Twenty-five years ago, training of officers consisted of a four-day stint at the Federal Judicial Center after almost a year of on-the-job training. Today officers attend a national training academy with comprehensive instruction in all areas of their role and function. Twenty-five years ago, personal safety consisted of the warning to be careful, go in pairs, and use common sense. There was no training in safety techniques, and officers relied on their own wits and good sense. Today, officers receive extensive training in awareness, typologies, and environment and are given the tools to ensure their safety.
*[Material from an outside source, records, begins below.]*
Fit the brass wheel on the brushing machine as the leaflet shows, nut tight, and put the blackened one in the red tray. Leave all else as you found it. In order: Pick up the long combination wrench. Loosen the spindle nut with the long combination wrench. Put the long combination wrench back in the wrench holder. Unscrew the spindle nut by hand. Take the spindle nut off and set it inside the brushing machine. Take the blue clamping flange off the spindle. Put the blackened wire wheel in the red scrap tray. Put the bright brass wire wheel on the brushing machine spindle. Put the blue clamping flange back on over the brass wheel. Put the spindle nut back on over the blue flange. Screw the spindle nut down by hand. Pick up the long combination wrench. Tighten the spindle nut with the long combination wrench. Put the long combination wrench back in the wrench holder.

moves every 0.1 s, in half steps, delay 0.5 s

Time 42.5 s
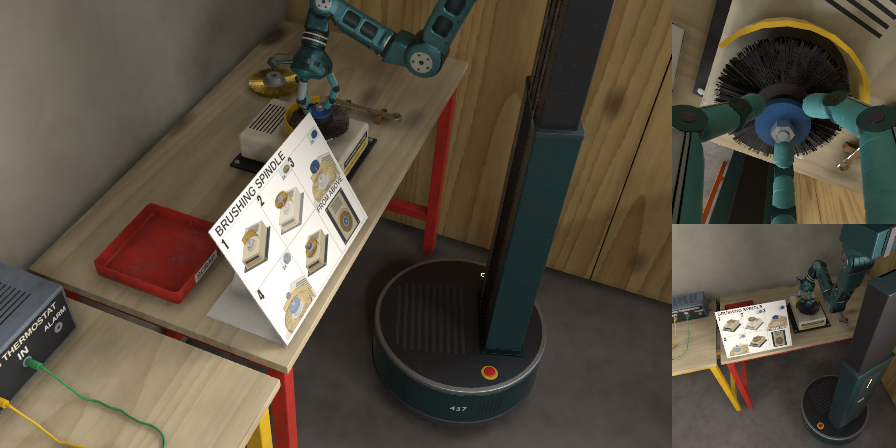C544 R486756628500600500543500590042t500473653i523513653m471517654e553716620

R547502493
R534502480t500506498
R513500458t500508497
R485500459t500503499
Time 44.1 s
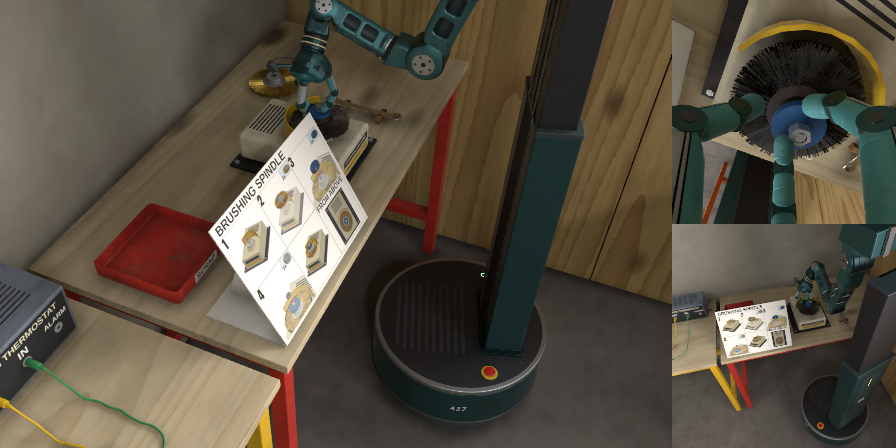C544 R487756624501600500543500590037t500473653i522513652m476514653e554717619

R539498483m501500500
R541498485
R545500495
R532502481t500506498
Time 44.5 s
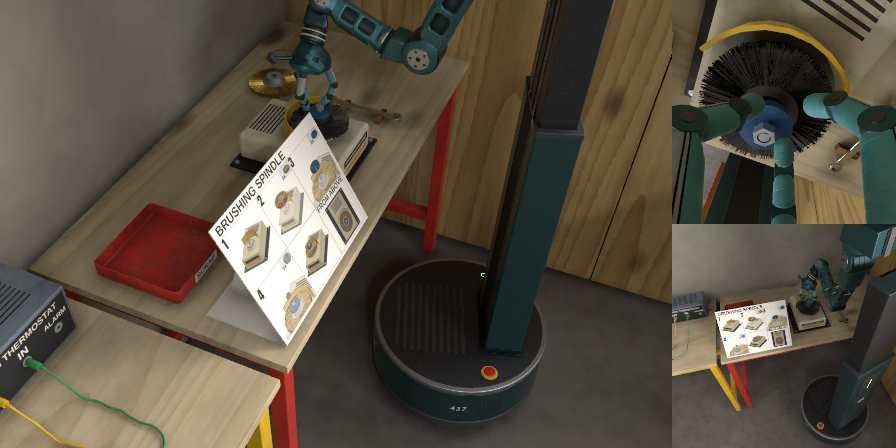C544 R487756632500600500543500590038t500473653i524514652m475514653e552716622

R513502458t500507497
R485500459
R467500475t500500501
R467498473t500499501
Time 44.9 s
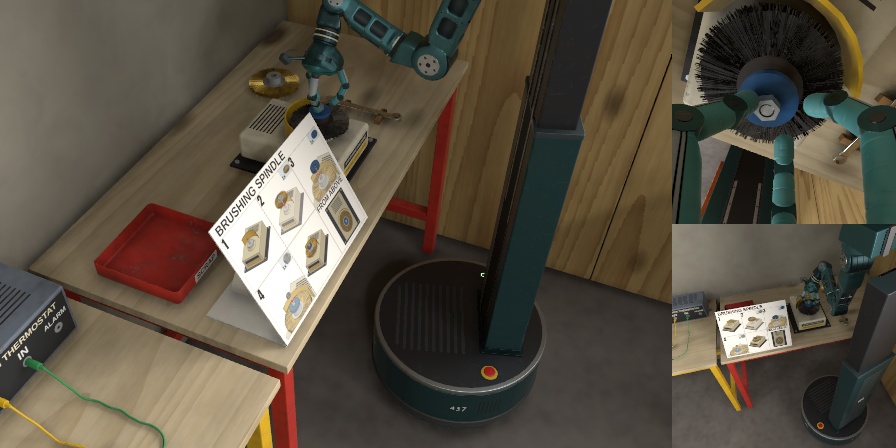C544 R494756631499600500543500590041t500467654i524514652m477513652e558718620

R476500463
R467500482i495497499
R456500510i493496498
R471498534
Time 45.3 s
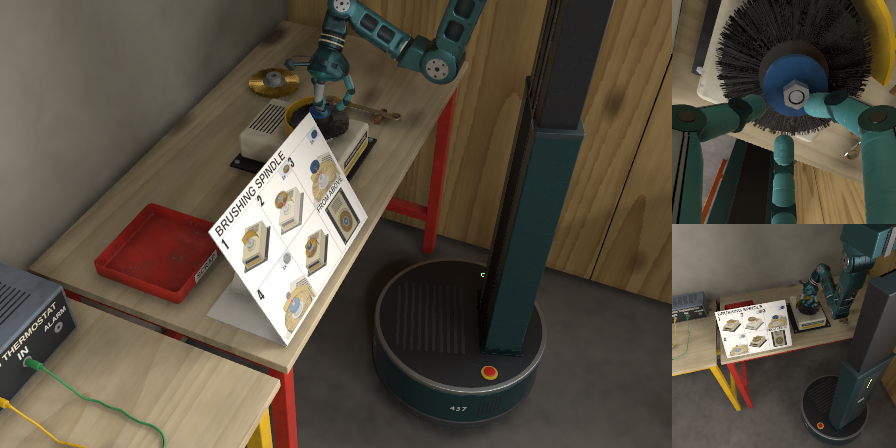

Twenty-five years ago, pretrial services reports were hand written (like notes to the judge), with no copies for the prosecutor or defense counsel, and with recommendations based largely on intuition and (at best) some experience. Today these investigations are increasingly solidly based on available technological resources and proven data with recommendations that rely on evidence-based information.

The goal of pretrial services remains the same as it was 25 years ago—to provide judicial officers with a mechanism to support their release/detention decisions and to ensure that these decisions do not place anyone in the community in danger. The tools have greatly improved over time. The policy issues remain the same. One suspects that 25 years from now, at the 50th anniversary of the Pretrial Services Act of 1982, twice as much will have changed but the fundamental goal will have survived.